The GERSTEL scientists mainly focused on eleven compounds that are known degradation products of LCPs: 1-pentene-3-one, 2-(E)-pentenal, hexanal, 2-(E)-hexenal, 4-(Z)-heptenal, 2-pentylfurane, 1-octene-3-one, 2,4-(E,E)-heptadienal, 2,6-(E,Z)-nonadienal, 2,4-(E,E)-nonadienal and 2,4-(E,E)-decadienal. One gram of each oil sample was stored in a 20 mL screw cap headspace vial. “Weighing in the samples was the only manual preparation step we had to perform”, says Oliver Lerch, “and if we had used the automated weighing option for the MPS, even this step could have been automated” (cf. GERSTEL Solutions Worldwide No. 8). All further sample preparation steps, including adding an internal standard, performing Dynamic Headspace extraction, and introducing the concentrated analytes to the GC/MS were performed automatically.
Some details: Standards containing from 5 to 500 ng/µL of the target compounds were prepared from a 1 µg/µL stock solution by dilution with hexane. 1 µL of standard solution was added to each of the vials containing 1 g of oil sample. The vials were placed in the MPS sample trays and successively transferred into the DHS station agitator, where they were kept at 70 °C for 4 minutes for equilibration. DHS extraction was then performed for 10 minutes using a 50 mL/min flow of nitrogen to purge and transfer analytes onto a replaceable Tenax TA adsorbent trap for concentration. The user can specify whether a new trap is used for each sample and of course which adsorbent is used, the tubes are available with any standard adsorbent.

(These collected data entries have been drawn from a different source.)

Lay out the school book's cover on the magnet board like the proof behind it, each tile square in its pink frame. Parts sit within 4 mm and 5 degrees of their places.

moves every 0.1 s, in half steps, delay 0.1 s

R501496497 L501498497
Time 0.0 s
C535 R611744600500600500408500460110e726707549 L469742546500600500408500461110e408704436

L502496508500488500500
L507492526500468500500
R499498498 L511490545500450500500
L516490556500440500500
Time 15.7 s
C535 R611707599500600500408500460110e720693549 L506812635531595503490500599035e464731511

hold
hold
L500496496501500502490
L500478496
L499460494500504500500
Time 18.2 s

Following dynamic headspace extraction and analyte concentration, the adsorbent tube is transferred to the GERSTEL Thermal Desorption Unit (TDU). Analytes are desorbed in the TDU, transferred to the Cooled Injection System (CIS), where they are again focused, and finally transferred in a narrow band to the GC/MS system for identification and quantification.

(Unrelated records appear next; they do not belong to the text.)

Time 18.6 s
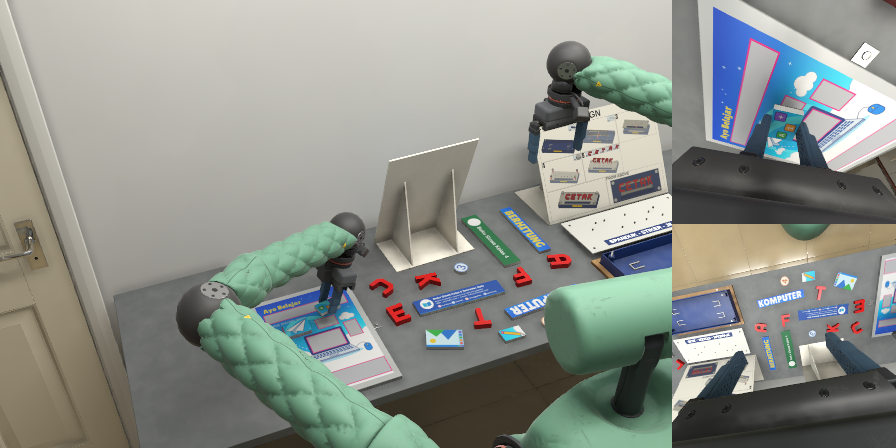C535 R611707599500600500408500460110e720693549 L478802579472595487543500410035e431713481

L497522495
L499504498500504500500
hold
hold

Fatty acid decomposition provides a clear picture of product quality
Many samples were analyzed using the GERSTEL DHS in order to prove its usefulness over the entire concentration range of decomposition products (generally from 1 to 100 ng/g) that represents fresh, aged or slightly rancid product.
As an example, Lerch mentions rapeseed oil products, which were analyzed as described above and categorized: Fresh oils mostly had a very low concentration of decomposition products. When such oil had been stored under normal household conditions for six months, however, levels had increased significantly (cf. table 1). Apart from the aspect of aging, large differences in freshly purchased oils from different producers were demonstrated (cf. table 2). “The statistics supported our findings nicely”, says Lerch, “the standard addition calibration curves ranged up to 500 ng/g with excellent linearity; most correlation coefficients were at 0.999”. Standard deviation and repeatability was tested with fresh rapeseed oil that had been spiked with 5 ng/g of each target analyte. The RSD for five runs was under 6 % for most compounds. The method proved to be robust and run-to-run carry-over was below 0.01% for almost all compounds.

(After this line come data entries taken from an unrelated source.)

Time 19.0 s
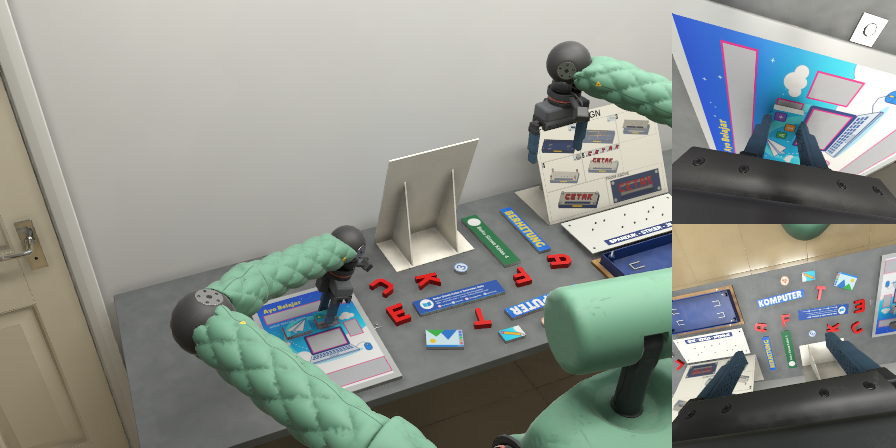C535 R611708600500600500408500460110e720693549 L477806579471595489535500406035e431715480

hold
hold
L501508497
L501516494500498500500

When using the DHS-GC/MS technique, the analyst is able to get a clear and unequivocal picture of LCP decomposition and thereby of the quality and freshness of oils, fats, and foods that contain fat. The concentration of aldehydes and ketones that are “marker compounds” for fat decomposition will rise over time as the product ages and this makes it easy to determine product freshness. The limits of determination for the marker compounds are in the range from 0.05 to 5 ng/g. The excellent correlation is also significant, “it is proof that the method is well suited for quality control of foods”, says Oliver Lerch.